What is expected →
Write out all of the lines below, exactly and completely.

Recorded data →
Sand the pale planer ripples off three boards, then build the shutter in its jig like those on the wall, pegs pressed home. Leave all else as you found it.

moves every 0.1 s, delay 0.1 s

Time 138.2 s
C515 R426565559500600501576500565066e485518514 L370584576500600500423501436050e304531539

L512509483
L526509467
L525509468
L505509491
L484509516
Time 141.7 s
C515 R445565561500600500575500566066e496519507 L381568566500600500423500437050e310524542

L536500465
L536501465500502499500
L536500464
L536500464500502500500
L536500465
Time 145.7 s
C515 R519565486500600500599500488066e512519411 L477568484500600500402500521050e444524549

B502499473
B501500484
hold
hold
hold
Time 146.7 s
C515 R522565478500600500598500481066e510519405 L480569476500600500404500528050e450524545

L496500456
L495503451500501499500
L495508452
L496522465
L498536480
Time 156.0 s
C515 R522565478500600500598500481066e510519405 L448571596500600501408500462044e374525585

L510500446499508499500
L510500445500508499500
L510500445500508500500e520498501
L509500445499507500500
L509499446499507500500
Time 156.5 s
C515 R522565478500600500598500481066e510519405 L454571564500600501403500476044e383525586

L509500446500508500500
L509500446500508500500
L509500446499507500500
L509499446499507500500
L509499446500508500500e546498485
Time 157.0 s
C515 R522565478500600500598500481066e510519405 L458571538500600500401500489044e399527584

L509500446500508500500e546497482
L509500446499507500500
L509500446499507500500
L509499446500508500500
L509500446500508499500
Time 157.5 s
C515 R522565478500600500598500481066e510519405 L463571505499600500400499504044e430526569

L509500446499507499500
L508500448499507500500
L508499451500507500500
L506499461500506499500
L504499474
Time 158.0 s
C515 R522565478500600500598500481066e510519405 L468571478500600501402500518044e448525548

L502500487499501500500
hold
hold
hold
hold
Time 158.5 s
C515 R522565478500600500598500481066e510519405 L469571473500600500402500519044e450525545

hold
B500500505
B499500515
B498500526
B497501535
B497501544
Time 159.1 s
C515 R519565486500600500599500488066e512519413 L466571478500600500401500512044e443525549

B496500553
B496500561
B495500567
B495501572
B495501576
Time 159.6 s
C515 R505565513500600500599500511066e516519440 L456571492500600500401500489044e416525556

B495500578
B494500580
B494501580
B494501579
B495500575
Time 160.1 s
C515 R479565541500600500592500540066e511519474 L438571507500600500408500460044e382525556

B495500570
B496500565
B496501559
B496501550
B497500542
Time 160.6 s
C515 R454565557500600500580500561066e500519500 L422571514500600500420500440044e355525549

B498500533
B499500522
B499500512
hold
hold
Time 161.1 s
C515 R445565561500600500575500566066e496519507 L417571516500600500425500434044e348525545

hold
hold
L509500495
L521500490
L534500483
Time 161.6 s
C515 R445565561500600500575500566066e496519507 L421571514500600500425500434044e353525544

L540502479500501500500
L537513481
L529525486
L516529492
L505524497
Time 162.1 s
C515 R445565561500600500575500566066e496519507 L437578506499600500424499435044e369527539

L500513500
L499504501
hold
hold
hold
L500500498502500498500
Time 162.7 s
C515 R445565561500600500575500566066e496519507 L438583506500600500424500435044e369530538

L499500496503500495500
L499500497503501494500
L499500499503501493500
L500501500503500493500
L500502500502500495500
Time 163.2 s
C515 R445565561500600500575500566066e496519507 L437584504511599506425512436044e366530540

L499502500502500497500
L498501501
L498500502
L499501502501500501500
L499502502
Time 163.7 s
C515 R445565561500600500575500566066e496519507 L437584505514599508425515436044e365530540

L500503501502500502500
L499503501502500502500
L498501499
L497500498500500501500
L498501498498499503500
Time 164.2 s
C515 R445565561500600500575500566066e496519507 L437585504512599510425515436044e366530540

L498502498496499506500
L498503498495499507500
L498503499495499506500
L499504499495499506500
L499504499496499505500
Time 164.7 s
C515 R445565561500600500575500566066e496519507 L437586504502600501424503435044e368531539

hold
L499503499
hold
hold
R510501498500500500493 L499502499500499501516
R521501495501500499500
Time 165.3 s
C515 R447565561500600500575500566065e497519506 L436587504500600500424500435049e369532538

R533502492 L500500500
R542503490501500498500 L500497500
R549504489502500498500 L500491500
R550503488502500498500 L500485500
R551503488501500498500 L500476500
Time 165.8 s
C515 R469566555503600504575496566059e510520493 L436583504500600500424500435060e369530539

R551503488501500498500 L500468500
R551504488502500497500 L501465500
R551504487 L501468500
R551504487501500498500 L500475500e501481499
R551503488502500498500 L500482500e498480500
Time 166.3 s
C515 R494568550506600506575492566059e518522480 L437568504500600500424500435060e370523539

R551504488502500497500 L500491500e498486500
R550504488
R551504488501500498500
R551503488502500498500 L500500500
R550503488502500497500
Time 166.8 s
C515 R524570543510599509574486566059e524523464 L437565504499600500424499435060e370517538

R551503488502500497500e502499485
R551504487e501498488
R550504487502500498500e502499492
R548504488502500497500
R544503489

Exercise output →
Sand the pale planer ripples off three boards, then build the shutter in its jig like those on the wall, pegs pressed home. Leave all else as you found it.

moves every 0.1 s, delay 0.1 s

Time 138.2 s
C515 R426565559500600501576500565066e485518514 L370584576500600500423501436050e304531539

L512509483
L526509467
L525509468
L505509491
L484509516
Time 141.7 s
C515 R445565561500600500575500566066e496519507 L381568566500600500423500437050e310524542

L536500465
L536501465500502499500
L536500464
L536500464500502500500
L536500465
Time 145.7 s
C515 R519565486500600500599500488066e512519411 L477568484500600500402500521050e444524549

B502499473
B501500484
hold
hold
hold
Time 146.7 s
C515 R522565478500600500598500481066e510519405 L480569476500600500404500528050e450524545

L496500456
L495503451500501499500
L495508452
L496522465
L498536480
Time 156.0 s
C515 R522565478500600500598500481066e510519405 L448571596500600501408500462044e374525585

L510500446499508499500
L510500445500508499500
L510500445500508500500e520498501
L509500445499507500500
L509499446499507500500
Time 156.5 s
C515 R522565478500600500598500481066e510519405 L454571564500600501403500476044e383525586

L509500446500508500500
L509500446500508500500
L509500446499507500500
L509499446499507500500
L509499446500508500500e546498485
Time 157.0 s
C515 R522565478500600500598500481066e510519405 L458571538500600500401500489044e399527584

L509500446500508500500e546497482
L509500446499507500500
L509500446499507500500
L509499446500508500500
L509500446500508499500
Time 157.5 s
C515 R522565478500600500598500481066e510519405 L463571505499600500400499504044e430526569

L509500446499507499500
L508500448499507500500
L508499451500507500500
L506499461500506499500
L504499474
Time 158.0 s
C515 R522565478500600500598500481066e510519405 L468571478500600501402500518044e448525548

L502500487499501500500
hold
hold
hold
hold
Time 158.5 s
C515 R522565478500600500598500481066e510519405 L469571473500600500402500519044e450525545

hold
B500500505
B499500515
B498500526
B497501535
B497501544
Time 159.1 s
C515 R519565486500600500599500488066e512519413 L466571478500600500401500512044e443525549

B496500553
B496500561
B495500567
B495501572
B495501576
Time 159.6 s
C515 R505565513500600500599500511066e516519440 L456571492500600500401500489044e416525556

B495500578
B494500580
B494501580
B494501579
B495500575
Time 160.1 s
C515 R479565541500600500592500540066e511519474 L438571507500600500408500460044e382525556

B495500570
B496500565
B496501559
B496501550
B497500542
Time 160.6 s
C515 R454565557500600500580500561066e500519500 L422571514500600500420500440044e355525549

B498500533
B499500522
B499500512
hold
hold
Time 161.1 s
C515 R445565561500600500575500566066e496519507 L417571516500600500425500434044e348525545

hold
hold
L509500495
L521500490
L534500483
Time 161.6 s
C515 R445565561500600500575500566066e496519507 L421571514500600500425500434044e353525544

L540502479500501500500
L537513481
L529525486
L516529492
L505524497
Time 162.1 s
C515 R445565561500600500575500566066e496519507 L437578506499600500424499435044e369527539

L500513500
L499504501
hold
hold
hold
L500500498502500498500
Time 162.7 s
C515 R445565561500600500575500566066e496519507 L438583506500600500424500435044e369530538

L499500496503500495500
L499500497503501494500
L499500499503501493500
L500501500503500493500
L500502500502500495500
Time 163.2 s
C515 R445565561500600500575500566066e496519507 L437584504511599506425512436044e366530540

L499502500502500497500
L498501501
L498500502
L499501502501500501500
L499502502
Time 163.7 s
C515 R445565561500600500575500566066e496519507 L437584505514599508425515436044e365530540

L500503501502500502500
L499503501502500502500
L498501499
L497500498500500501500
L498501498498499503500
Time 164.2 s
C515 R445565561500600500575500566066e496519507 L437585504512599510425515436044e366530540

L498502498496499506500
L498503498495499507500
L498503499495499506500
L499504499495499506500
L499504499496499505500
Time 164.7 s
C515 R445565561500600500575500566066e496519507 L437586504502600501424503435044e368531539

hold
L499503499
hold
hold
R510501498500500500493 L499502499500499501516
R521501495501500499500
Time 165.3 s
C515 R447565561500600500575500566065e497519506 L436587504500600500424500435049e369532538

R533502492 L500500500
R542503490501500498500 L500497500
R549504489502500498500 L500491500
R550503488502500498500 L500485500
R551503488501500498500 L500476500
Time 165.8 s
C515 R469566555503600504575496566059e510520493 L436583504500600500424500435060e369530539

R551503488501500498500 L500468500
R551504488502500497500 L501465500
R551504487 L501468500
R551504487501500498500 L500475500e501481499
R551503488502500498500 L500482500e498480500
Time 166.3 s
C515 R494568550506600506575492566059e518522480 L437568504500600500424500435060e370523539

R551504488502500497500 L500491500e498486500
R550504488
R551504488501500498500
R551503488502500498500 L500500500
R550503488502500497500
Time 166.8 s
C515 R524570543510599509574486566059e524523464 L437565504499600500424499435060e370517538

R551503488502500497500e502499485
R551504487e501498488
R550504487502500498500e502499492
R548504488502500497500
R544503489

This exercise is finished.